Nous remarquons qu’un grand nombre de publicités s’appuient sur des stéréotypes fortement ancrés et sur des valeurs positives attachées à quelques idées qui fondent la vie sociale. La culture est considérée « comme l’ensemble des manières d’être d’agir et de sentir, plus ou moins formalisées qui, étant apprises et partagées par une pluralité de personnes, servent d’une manière à la fois objective et symbolique, à constituer ces personnes, en une collectivité particulière et distincte » 88 La culture comporte un ensemble de normes sociales que les membres d’une collectivité intériorisent, mettent en œuvre (en général) dans leurs actions, et qu’ils peuvent même assimiler au point d’y voir leurs propres désirs d’être et d’agir. Dans cette perspective, nous utilisons le terme stéréotype pour désigner des manières toute faites de penser et de ressentir la vie en société. Dans ce cas, les stéréotypes (terme auquel nous ne mettons aucune connotation péjorative) sont généralement des condensations de tendances à voir le monde et la vie dans une culture donnée. Ils ne sont bien entendu pas la réalité, mais un vecteur de compréhension et de dialogue entre les membres d’une même culture. Ils sont souvent anciennement installés dans une culture et y inscrivent des sortes d’évidences partagées dont nous pouvons trouver les traces dans la publicité.
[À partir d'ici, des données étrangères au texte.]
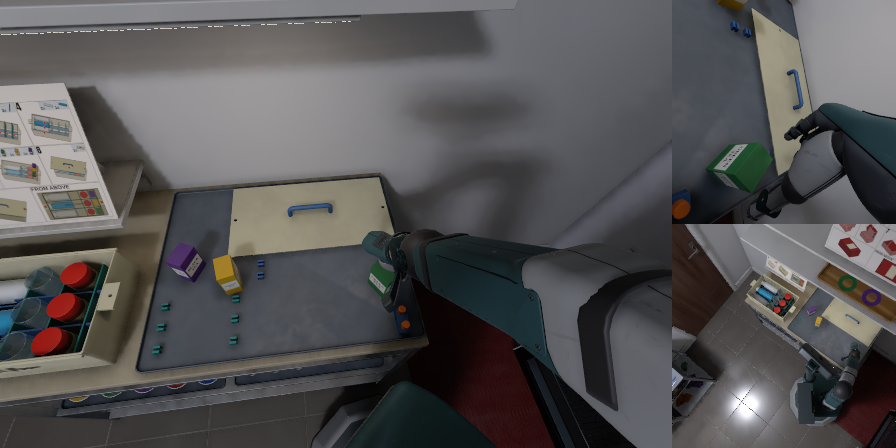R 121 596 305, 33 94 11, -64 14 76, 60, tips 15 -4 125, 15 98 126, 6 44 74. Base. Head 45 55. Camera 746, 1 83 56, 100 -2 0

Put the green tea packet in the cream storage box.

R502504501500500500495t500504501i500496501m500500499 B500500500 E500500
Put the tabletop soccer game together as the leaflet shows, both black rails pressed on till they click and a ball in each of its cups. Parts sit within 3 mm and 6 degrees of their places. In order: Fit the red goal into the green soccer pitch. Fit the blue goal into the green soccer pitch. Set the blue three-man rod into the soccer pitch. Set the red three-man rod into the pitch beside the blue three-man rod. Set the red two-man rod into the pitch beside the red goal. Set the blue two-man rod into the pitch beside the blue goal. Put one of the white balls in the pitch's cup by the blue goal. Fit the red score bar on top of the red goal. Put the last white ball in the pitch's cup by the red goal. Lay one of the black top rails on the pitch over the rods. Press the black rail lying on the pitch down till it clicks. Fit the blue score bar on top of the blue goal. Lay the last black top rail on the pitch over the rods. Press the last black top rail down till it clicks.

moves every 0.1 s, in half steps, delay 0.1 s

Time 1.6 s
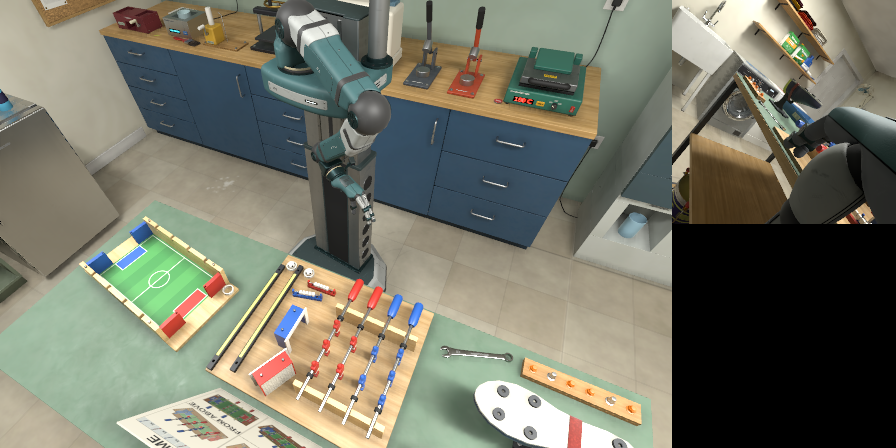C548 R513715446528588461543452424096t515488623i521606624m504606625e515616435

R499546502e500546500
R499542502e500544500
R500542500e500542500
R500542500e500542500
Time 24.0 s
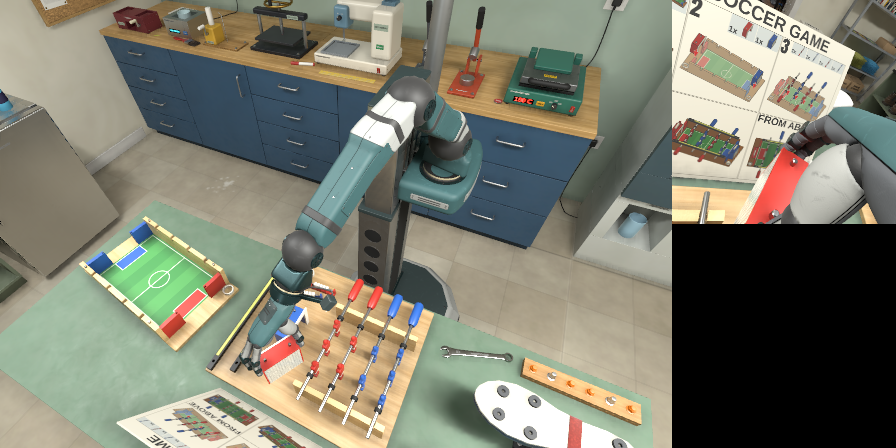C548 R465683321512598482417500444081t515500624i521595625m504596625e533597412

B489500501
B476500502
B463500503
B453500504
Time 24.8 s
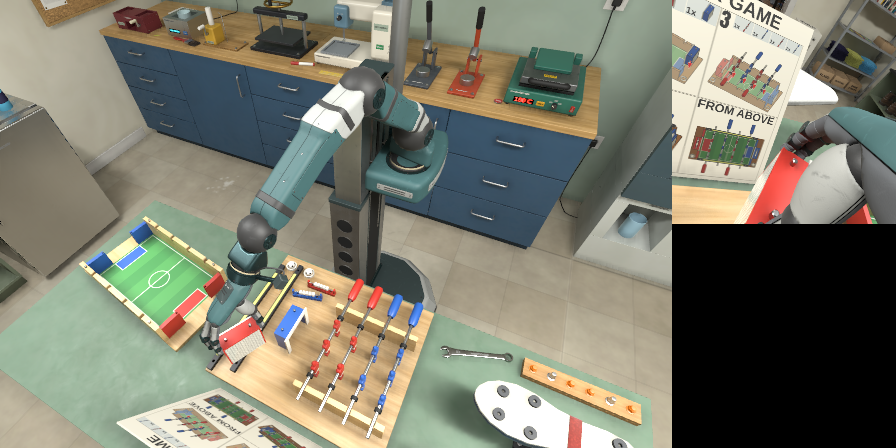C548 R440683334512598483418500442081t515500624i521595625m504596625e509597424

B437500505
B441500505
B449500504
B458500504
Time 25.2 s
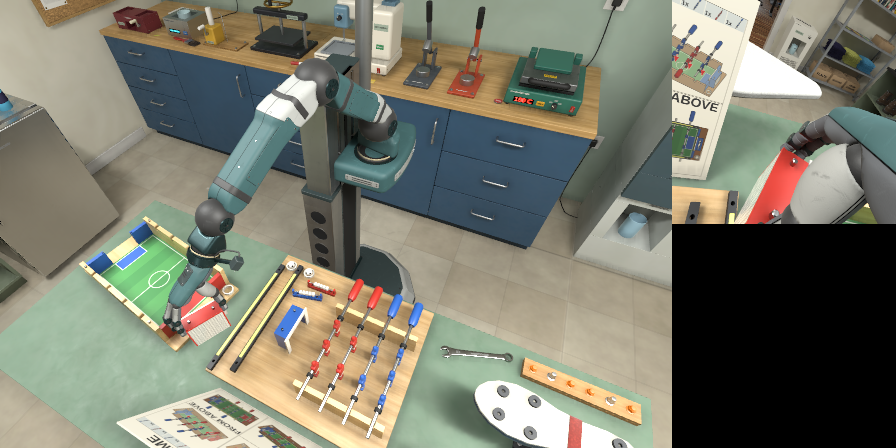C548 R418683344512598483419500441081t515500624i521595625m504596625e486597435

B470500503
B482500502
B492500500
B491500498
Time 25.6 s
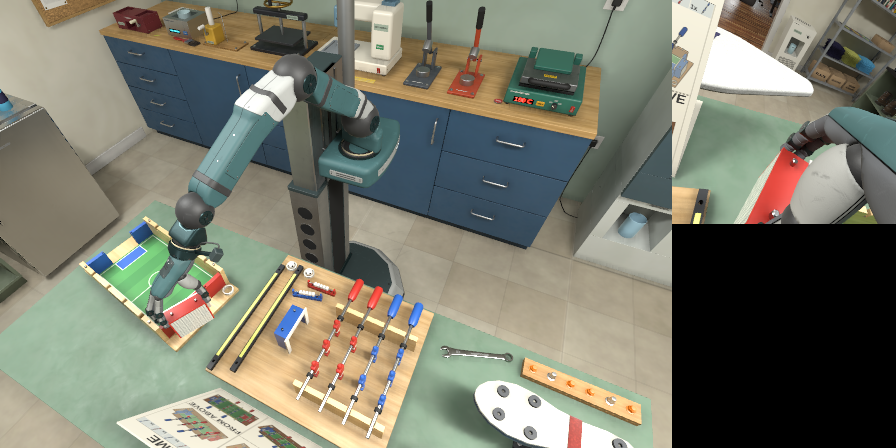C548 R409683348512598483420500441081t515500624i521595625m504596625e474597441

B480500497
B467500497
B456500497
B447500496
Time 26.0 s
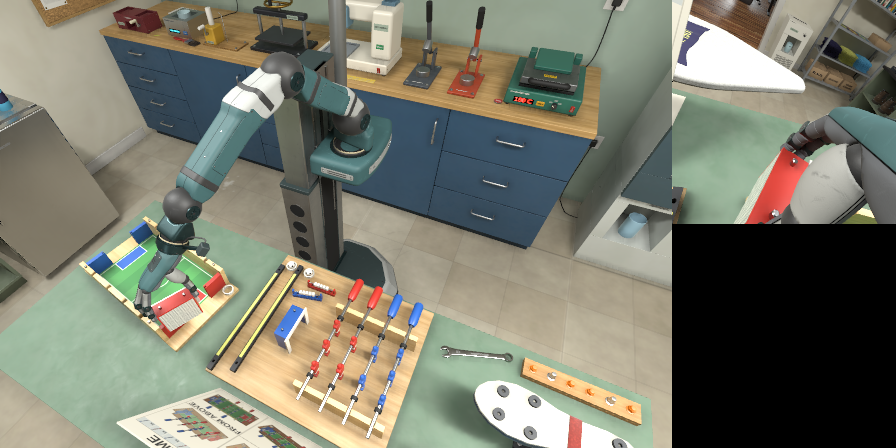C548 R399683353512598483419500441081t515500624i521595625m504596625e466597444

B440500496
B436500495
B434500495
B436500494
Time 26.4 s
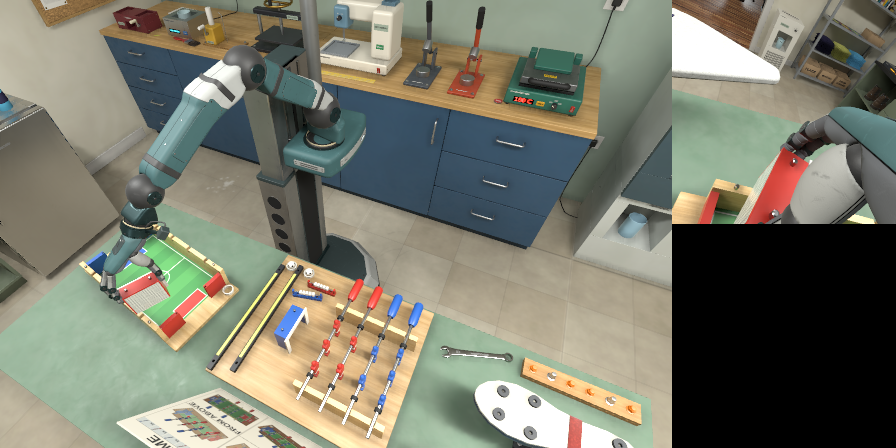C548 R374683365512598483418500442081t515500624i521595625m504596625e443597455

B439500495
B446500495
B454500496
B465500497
Chaque culture a ainsi son propre répertoire de stéréotypes différemment développés, doublés de système de valeurs qui les valident aux yeux des membres de ces cultures. Les Chinois ont pour thèmes favoris des stéréotypes vecteurs des valeurs suivantes : bonheur, famille, richesse, longévité, enfant, or… ; et les Français : amour, beauté, vie, jeunesse, santé, nature, vacances…
Nous nous proposons ici d’analyser quelques syntagmes figés qui semblent prioritaires dans les deux pays, tels qu’ils apparaissent dans les publicités. Ainsi en Chine, les thèmes du bonheur, de la famille et de 平安/ping an/ la sécurité sont particulièrement fréquents, tandis qu’en France, beaucoup de publicités évoquent la vie, l’amour et la jeunesse. Ce n’est pas pour autant que ces idées sont incompatibles les unes avec les autres : pour les jeunes chinoises, le bonheur est certes à trouver dans la vie de famille, mais aussi dans l’amour, comme en témoigne entre autres la littérature depuis toujours. Il ne faut pas penser non plus que ces valeurs sont figées : de plus en plus de jeunes chinoises pensent que leur réalisation et leur bonheur peuvent se construire dans l’amour, ou en prenant des vacances… ; il en est de même pour les Françaises pour ce qui est de l’importance accordée à la famille, aux enfants… Cela étant dit, nous avons choisi de privilégier les publicités qui, en nombre, convoquent les grandes valeurs traditionnelles dans chacun des deux pays.
G. Rocher, Introduction à la sociologie générale, Tome 1 : « L’action sociale », Paris, Ed. H.M.H., coll. Points n° 13, 1968, p. 111.